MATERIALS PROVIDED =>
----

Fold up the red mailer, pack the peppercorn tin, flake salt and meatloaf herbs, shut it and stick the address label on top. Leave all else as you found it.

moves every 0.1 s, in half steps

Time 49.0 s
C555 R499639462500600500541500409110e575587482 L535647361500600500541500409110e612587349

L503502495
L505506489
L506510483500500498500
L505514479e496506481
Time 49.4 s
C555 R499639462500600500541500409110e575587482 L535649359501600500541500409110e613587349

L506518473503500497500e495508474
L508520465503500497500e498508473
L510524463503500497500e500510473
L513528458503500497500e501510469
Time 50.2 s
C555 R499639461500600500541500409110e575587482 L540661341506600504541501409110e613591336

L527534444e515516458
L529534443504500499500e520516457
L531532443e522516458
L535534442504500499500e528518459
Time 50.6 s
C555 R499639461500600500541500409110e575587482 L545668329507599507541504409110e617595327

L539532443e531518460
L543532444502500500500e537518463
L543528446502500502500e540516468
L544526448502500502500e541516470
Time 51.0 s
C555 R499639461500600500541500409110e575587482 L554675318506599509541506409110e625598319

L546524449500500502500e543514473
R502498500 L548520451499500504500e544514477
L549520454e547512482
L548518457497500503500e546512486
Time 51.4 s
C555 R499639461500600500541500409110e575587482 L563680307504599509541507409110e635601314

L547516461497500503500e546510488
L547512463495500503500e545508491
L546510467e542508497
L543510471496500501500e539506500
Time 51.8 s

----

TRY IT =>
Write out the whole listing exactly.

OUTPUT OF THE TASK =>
Fold up the red mailer, pack the peppercorn tin, flake salt and meatloaf herbs, shut it and stick the address label on top. Leave all else as you found it.

moves every 0.1 s, in half steps

Time 49.0 s
C555 R499639462500600500541500409110e575587482 L535647361500600500541500409110e612587349

L503502495
L505506489
L506510483500500498500
L505514479e496506481
Time 49.4 s
C555 R499639462500600500541500409110e575587482 L535649359501600500541500409110e613587349

L506518473503500497500e495508474
L508520465503500497500e498508473
L510524463503500497500e500510473
L513528458503500497500e501510469
Time 50.2 s
C555 R499639461500600500541500409110e575587482 L540661341506600504541501409110e613591336

L527534444e515516458
L529534443504500499500e520516457
L531532443e522516458
L535534442504500499500e528518459
Time 50.6 s
C555 R499639461500600500541500409110e575587482 L545668329507599507541504409110e617595327

L539532443e531518460
L543532444502500500500e537518463
L543528446502500502500e540516468
L544526448502500502500e541516470
Time 51.0 s
C555 R499639461500600500541500409110e575587482 L554675318506599509541506409110e625598319

L546524449500500502500e543514473
R502498500 L548520451499500504500e544514477
L549520454e547512482
L548518457497500503500e546512486
Time 51.4 s
C555 R499639461500600500541500409110e575587482 L563680307504599509541507409110e635601314

L547516461497500503500e546510488
L547512463495500503500e545508491
L546510467e542508497
L543510471496500501500e539506500
Time 51.8 s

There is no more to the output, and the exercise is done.